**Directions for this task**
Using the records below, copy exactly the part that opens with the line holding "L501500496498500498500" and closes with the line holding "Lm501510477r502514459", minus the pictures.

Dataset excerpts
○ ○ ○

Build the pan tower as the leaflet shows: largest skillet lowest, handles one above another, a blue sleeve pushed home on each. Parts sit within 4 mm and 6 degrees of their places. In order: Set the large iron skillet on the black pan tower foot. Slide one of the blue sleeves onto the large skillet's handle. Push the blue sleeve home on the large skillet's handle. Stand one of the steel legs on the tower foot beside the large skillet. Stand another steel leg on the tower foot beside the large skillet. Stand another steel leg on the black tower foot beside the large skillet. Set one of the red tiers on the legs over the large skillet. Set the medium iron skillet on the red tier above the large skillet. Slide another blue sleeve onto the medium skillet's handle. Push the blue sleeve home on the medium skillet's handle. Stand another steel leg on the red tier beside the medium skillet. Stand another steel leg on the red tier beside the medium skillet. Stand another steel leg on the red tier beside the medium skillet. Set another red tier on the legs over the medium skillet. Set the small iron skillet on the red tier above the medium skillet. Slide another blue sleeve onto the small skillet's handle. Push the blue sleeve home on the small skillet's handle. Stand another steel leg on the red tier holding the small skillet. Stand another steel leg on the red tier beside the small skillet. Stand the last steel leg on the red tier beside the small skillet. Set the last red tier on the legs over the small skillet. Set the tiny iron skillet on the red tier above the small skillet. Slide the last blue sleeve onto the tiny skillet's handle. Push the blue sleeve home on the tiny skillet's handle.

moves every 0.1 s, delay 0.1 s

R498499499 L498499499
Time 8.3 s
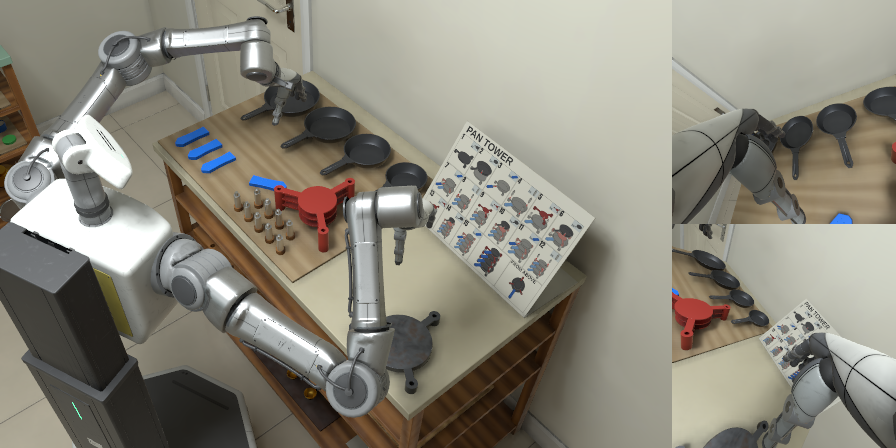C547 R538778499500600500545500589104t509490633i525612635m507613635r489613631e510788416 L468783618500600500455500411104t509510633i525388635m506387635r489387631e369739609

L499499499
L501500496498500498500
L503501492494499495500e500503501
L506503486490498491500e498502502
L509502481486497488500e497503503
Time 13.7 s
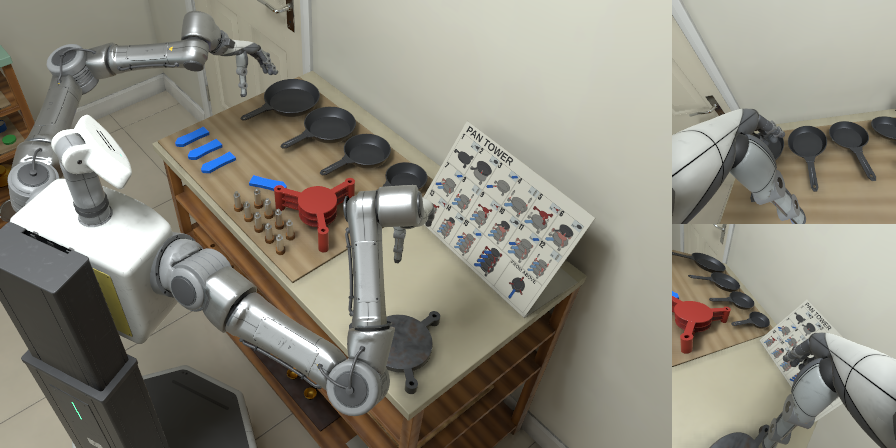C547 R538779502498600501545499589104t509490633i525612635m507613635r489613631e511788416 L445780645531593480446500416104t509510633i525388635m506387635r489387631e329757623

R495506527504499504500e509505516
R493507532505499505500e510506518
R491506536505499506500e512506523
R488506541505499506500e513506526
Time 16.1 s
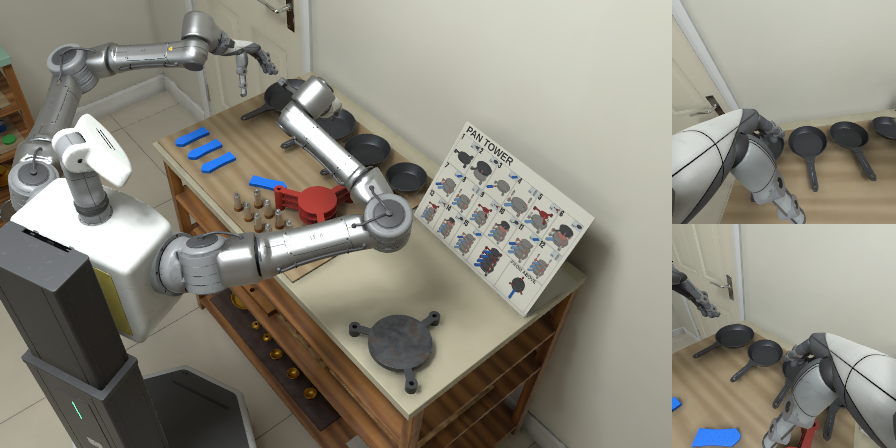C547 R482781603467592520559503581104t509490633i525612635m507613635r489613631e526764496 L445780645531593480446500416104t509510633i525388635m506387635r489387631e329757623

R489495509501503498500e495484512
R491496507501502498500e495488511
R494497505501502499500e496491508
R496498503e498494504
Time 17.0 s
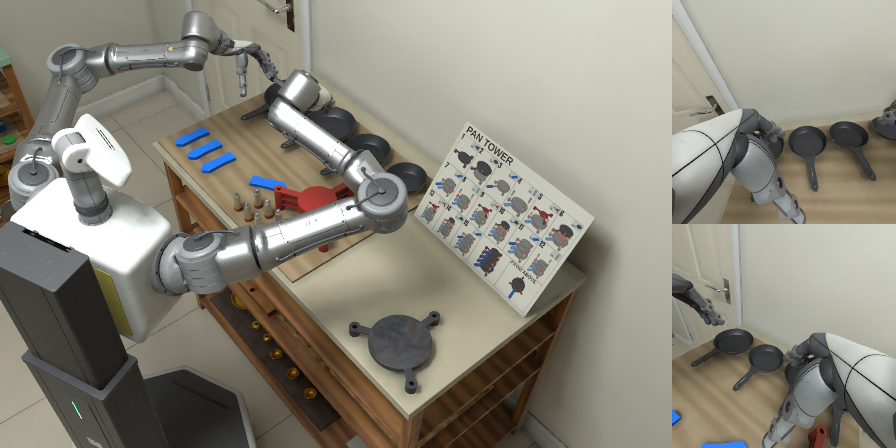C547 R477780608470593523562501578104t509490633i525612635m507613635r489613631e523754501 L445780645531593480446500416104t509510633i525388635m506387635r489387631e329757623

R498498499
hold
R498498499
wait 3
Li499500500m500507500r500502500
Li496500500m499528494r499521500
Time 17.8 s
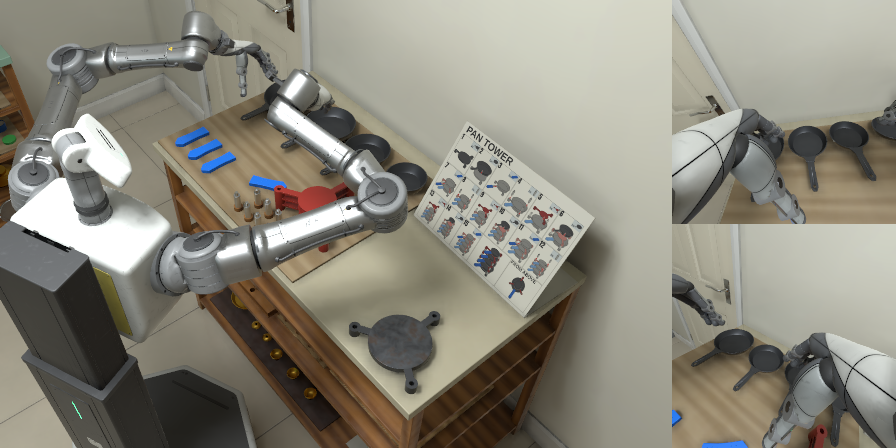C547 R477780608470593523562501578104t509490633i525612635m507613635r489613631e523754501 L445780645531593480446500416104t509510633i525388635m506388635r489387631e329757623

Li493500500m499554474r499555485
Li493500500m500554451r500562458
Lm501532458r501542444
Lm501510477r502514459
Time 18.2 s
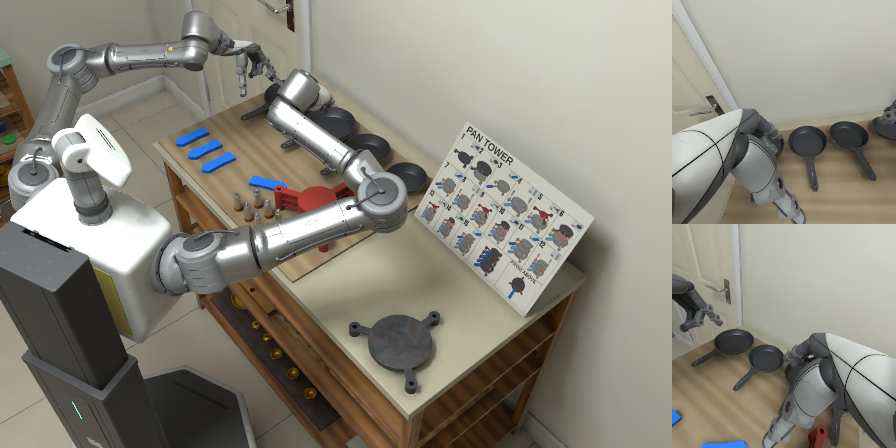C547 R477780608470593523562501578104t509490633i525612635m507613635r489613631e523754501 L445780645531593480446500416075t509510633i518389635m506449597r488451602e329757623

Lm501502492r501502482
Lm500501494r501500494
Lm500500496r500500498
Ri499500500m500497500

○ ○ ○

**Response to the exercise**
L501500496498500498500
L503501492494499495500e500503501
L506503486490498491500e498502502
L509502481486497488500e497503503
Time 13.7 s
C547 R538779502498600501545499589104t509490633i525612635m507613635r489613631e511788416 L445780645531593480446500416104t509510633i525388635m506387635r489387631e329757623

R495506527504499504500e509505516
R493507532505499505500e510506518
R491506536505499506500e512506523
R488506541505499506500e513506526
Time 16.1 s
C547 R482781603467592520559503581104t509490633i525612635m507613635r489613631e526764496 L445780645531593480446500416104t509510633i525388635m506387635r489387631e329757623

R489495509501503498500e495484512
R491496507501502498500e495488511
R494497505501502499500e496491508
R496498503e498494504
Time 17.0 s
C547 R477780608470593523562501578104t509490633i525612635m507613635r489613631e523754501 L445780645531593480446500416104t509510633i525388635m506387635r489387631e329757623

R498498499
hold
R498498499
wait 3
Li499500500m500507500r500502500
Li496500500m499528494r499521500
Time 17.8 s
C547 R477780608470593523562501578104t509490633i525612635m507613635r489613631e523754501 L445780645531593480446500416104t509510633i525388635m506388635r489387631e329757623

Li493500500m499554474r499555485
Li493500500m500554451r500562458
Lm501532458r501542444
Lm501510477r502514459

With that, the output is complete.